This year saw the failure of many high-profile blockchain experiments in banking and finance, undermining the technology’s future claims in financial services.
The biggest setback came from the Australian Stock Exchange, which in November abandoned plans announced seven years ago to upgrade its equity clearing and settlement to a blockchain-based platform. The exchange apologized after he booked a claim of A$250 million ($168 million) and acknowledged that the project would have to start over from scratch.
Other initiatives in insurance, banking and shipping are also collapsing, suggesting that shared digital ledgers may flatten out to reform cumbersome operations. Even proponents of the technology warn that adopters should be prepared for multiple failures.
David Newns, head of Six Digital Exchange, which issued its first digital bond on a distributed ledger in November, said: “We are in the realm of invention, so we have to think new things in the hope that many ideas will fail.”
In July, B3i, a consortium of 15 insurers and reinsurers, ceased operations and filed for bankruptcy. The project aimed to reduce inefficiencies in premium and claims settlement and to place contracts on the blockchain.
We.trade, another blockchain consortium of 12 banks focused on trade finance, also went bankrupt in June. The project included Deutsche Bank, HSBC, Santander, Societe Generale and UBS.
Most recently, Maersk and IBM announced in late November that they would be discontinuing TradeLens, their supply chain blockchain solution for the shipping industry, citing “a commercially viable I haven’t reached the level of sexuality,” he said.
The failure came along with the crisis that has swallowed up many cryptocurrency companies that tried to build their businesses on trading and lending digital tokens such as Bitcoin. This culminated in the collapse of his cryptocurrency exchange, FTX, in November.
Still, some banks continue to work on blockchain technology. “There is a lot of negative sentiment about cryptocurrencies these days because of FTX,” said Matthew McDermott, global head of digital assets at Goldman Sachs Global Markets. has nothing to do with.”
Rivals such as Goldman, JP Morgan, and other financial institutions are still open to blockchain technology, citing its potential for efficiency gains and cost savings. JP Morgan is driving the Onyx digital asset platform, which links with other banks and financial institutions such as Visa, processing approximately $1 billion of asset-linked payments per day in currencies and bonds.
But even the groups making the most of blockchain are cautious about its ultimate potential. In November, the European Investment Bank issued his second digital bond using the technology. This is his two-year contract for €100 million arranged by Goldman Sachs, Santander and Societe Generale.
Using this technology could help streamline issues around documentation and payments, but Xavier Leroy, senior funding officer for the EIB’s non-core currencies and special transactions division, said so far The benefits are limited, he said. [benefits] — it’s mostly about future possibilities,” he said.
Some blockchain-related projects rely heavily on existing systems rather than replacing them. In particular, so-called distributed ledgers that allow selected groups of actors, such as banks, to share information about immutable records.
This activity is related to blockchain and crypto assets, but does not involve creating and validating transactions in exchange for token rewards. This is a crucial difference from blockchains on which Bitcoin and other tokens are based.
For example, HSBC describes the FX Everywhere system it uses for currency settlements with Wells Fargo, which has processed over $200 billion in five currencies, as “blockchain-based.” Still, its distributed ledger technology (DLT) relies on Traiana, a well-established market infrastructure that serves as the first step in the system.
“There is a defining element. When you say DLT, people hear blockchain, blockchain, blockchain,” said Mark Williamson, Global Head of FX Partnerships and Proposals at HSBC.
FX Everywhere uses consensus algorithms, cryptographic signatures, and other cryptographic related processes. But “you don’t need blockchain,” Williamson said.
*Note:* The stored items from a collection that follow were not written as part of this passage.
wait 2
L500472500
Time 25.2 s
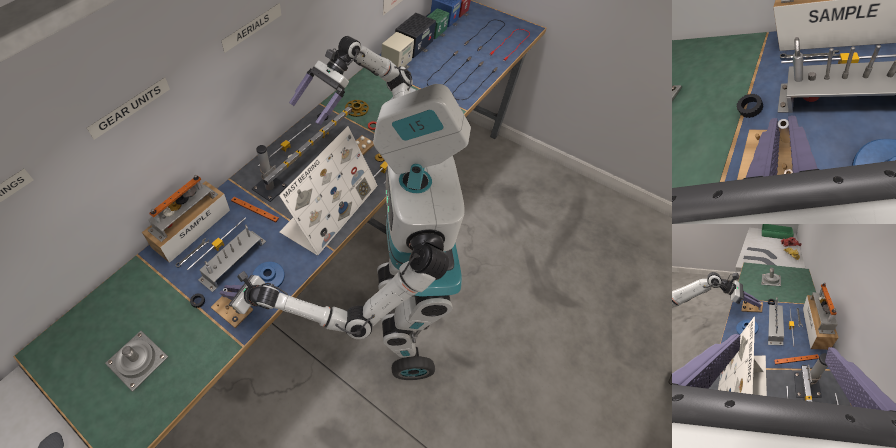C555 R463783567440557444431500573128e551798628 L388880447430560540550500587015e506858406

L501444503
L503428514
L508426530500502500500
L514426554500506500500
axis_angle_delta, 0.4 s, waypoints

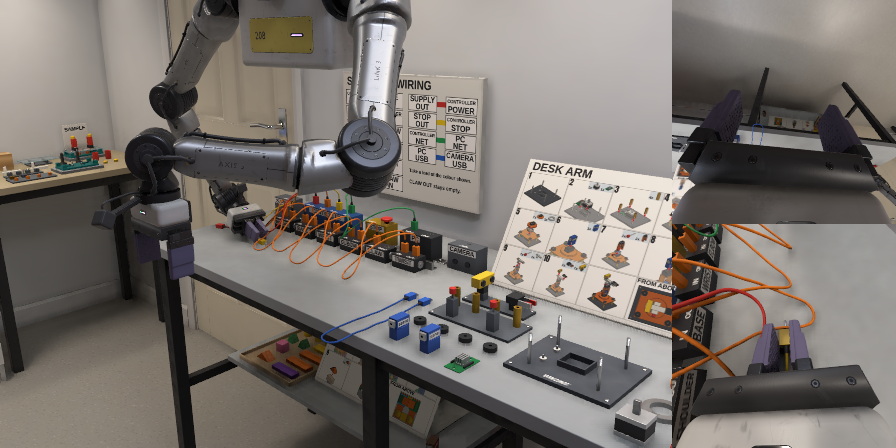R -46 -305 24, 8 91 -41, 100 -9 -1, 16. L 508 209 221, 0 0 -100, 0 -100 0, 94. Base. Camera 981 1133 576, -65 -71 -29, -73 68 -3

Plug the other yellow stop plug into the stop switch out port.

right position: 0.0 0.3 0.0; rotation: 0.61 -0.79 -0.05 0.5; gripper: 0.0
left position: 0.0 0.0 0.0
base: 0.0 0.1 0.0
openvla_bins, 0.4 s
It is also only a small part of the total business that HSBC and Wells Fargo handle in currency trading.
A group of technology experts told US lawmakers in June that such “add-only” digital databases were not new. “They have been known and used with fairly limited functionality since the 1980s,” they said.
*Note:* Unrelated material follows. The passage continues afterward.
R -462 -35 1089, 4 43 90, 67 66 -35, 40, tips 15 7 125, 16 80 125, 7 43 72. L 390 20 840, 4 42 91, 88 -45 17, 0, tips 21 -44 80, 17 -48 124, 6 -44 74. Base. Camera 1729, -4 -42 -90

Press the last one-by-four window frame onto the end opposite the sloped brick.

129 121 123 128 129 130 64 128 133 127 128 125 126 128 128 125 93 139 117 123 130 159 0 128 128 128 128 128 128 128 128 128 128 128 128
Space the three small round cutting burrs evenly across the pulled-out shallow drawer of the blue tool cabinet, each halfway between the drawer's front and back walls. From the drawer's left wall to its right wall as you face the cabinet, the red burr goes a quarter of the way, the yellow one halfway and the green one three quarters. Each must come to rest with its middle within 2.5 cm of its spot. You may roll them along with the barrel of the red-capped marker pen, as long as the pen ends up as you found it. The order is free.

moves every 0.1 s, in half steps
Responsibilities to shareholders and regulations may also prevent banks from using the types of blockchains that underpin tokens such as Bitcoin.
While these blockchains generally require maintenance by a network of computers that use vast amounts of electricity, a controversial process called “proof of work,” shareholders and regulators We encourage companies to invest in environmentally friendly projects.
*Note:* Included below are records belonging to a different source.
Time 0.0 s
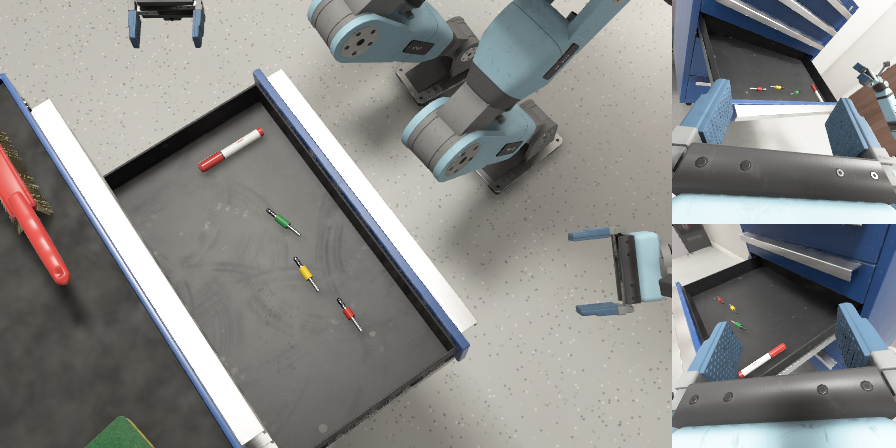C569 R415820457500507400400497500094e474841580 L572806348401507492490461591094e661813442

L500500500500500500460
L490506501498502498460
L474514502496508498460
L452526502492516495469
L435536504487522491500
Banks are similarly aware that jurisdictions will have to navigate different ways of recognizing tokenized investment products. In December, another Swiss stock exchange, BX Swiss, announced that it had completed test trading of tokenized assets on its decentralized public blockchain. However, it acknowledged that it would need another market license from the Swiss regulator to proceed.
Keith Baer, Fellow of the Cambridge Center for Alternative Finance, said: “If priorities change and goals are not met, the project will fail.”